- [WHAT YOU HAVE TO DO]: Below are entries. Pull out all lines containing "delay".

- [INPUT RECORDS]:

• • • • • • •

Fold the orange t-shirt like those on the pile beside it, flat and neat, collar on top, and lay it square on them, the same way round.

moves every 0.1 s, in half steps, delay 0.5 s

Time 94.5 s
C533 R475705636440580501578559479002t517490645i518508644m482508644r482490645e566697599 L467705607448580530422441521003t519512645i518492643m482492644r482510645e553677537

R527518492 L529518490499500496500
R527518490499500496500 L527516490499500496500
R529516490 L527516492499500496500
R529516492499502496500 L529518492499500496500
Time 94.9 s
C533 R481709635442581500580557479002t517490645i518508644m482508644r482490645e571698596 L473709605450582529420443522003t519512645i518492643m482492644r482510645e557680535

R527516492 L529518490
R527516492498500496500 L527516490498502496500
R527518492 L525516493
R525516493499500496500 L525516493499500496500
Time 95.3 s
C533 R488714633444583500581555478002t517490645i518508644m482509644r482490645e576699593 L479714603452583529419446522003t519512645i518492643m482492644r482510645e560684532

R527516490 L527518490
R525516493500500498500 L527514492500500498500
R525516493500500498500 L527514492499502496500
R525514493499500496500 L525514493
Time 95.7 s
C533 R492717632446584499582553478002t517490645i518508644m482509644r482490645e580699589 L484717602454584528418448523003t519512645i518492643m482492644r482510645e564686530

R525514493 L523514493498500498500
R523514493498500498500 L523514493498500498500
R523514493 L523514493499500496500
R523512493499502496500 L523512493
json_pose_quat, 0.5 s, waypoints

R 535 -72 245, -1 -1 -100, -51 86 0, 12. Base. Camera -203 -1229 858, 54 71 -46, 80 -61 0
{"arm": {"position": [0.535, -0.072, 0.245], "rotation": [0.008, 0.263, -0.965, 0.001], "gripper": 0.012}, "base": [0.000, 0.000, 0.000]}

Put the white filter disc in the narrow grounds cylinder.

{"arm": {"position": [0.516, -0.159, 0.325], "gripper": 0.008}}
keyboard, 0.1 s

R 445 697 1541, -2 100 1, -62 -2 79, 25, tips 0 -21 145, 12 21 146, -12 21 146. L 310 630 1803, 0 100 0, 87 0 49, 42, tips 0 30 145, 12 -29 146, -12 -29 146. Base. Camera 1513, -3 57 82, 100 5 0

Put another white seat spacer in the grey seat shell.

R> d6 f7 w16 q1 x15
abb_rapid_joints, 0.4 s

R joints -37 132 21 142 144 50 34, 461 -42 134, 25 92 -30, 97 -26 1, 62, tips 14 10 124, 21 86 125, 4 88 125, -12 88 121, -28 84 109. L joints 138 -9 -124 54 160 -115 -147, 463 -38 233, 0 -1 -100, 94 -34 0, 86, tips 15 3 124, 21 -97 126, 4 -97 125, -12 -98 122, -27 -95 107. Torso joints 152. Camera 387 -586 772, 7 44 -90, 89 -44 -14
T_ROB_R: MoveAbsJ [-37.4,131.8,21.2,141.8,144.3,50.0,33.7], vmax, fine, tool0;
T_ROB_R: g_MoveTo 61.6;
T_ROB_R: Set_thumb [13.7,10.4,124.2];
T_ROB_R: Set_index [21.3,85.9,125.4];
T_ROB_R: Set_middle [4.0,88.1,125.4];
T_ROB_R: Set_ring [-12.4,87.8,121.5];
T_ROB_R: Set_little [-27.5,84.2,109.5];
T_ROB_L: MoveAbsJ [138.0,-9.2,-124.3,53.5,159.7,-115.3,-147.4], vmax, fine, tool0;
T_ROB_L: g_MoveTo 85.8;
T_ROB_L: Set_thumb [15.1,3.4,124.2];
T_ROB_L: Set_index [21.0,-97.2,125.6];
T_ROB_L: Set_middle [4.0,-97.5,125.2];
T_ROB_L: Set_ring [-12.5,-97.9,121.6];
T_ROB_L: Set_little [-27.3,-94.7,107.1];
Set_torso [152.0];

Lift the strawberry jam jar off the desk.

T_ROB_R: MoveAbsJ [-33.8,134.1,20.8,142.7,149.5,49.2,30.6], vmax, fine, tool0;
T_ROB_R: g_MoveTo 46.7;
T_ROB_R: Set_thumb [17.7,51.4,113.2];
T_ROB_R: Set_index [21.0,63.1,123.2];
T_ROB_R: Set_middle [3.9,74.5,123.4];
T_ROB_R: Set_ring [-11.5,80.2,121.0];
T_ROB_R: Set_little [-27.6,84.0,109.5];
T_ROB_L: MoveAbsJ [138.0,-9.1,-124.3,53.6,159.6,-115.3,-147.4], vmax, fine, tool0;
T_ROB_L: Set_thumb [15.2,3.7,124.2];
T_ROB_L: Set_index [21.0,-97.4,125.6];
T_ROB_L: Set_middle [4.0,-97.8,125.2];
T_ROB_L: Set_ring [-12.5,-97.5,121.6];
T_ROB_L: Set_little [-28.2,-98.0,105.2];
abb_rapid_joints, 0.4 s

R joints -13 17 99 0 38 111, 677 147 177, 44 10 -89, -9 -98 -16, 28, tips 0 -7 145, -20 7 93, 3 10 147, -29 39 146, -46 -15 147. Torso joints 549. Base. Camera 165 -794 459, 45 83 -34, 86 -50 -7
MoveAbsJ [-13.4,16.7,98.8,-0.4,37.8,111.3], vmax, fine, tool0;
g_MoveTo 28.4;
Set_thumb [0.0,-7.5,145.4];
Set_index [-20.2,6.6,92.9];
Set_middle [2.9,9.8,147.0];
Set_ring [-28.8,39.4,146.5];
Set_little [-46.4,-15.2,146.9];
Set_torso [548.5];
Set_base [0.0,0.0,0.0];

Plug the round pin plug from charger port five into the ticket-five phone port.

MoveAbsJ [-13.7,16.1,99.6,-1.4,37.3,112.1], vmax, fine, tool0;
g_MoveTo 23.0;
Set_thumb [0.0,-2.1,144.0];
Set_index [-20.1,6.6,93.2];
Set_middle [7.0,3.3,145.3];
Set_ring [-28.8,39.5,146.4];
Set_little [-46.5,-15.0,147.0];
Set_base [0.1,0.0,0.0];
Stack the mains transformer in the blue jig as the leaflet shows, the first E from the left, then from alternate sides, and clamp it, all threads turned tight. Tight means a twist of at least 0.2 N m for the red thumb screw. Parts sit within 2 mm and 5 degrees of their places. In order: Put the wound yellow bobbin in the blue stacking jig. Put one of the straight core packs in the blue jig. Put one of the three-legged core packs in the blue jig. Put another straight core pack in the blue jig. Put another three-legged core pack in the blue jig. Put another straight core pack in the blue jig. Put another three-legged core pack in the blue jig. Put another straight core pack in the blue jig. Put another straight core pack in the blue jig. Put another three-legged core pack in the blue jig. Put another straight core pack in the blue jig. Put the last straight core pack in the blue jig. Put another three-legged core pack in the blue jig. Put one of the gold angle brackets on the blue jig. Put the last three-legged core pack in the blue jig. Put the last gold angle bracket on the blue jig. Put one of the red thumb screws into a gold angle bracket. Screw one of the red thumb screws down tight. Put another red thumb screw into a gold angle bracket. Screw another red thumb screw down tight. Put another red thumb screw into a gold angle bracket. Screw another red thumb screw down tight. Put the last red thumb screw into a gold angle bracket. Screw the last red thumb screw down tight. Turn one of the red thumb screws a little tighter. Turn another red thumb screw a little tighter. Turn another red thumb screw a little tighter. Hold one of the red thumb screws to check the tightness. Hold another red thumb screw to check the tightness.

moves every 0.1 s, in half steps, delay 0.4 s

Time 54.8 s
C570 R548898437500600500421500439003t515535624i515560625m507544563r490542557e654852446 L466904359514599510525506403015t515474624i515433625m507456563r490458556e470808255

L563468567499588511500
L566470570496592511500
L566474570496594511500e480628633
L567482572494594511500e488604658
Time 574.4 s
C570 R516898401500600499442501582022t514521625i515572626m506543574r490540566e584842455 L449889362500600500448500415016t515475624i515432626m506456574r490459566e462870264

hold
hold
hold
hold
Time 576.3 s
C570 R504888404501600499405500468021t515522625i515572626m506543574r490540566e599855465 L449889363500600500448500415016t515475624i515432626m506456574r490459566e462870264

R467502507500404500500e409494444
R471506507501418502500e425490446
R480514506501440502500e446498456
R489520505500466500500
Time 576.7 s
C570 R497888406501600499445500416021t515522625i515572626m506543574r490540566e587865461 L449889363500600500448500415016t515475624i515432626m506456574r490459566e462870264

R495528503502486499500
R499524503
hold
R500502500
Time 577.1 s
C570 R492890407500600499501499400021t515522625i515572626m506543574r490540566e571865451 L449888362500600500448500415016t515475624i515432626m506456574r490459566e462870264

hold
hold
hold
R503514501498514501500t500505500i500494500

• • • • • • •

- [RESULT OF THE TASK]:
moves every 0.1 s, in half steps, delay 0.5 s
moves every 0.1 s, in half steps, delay 0.4 s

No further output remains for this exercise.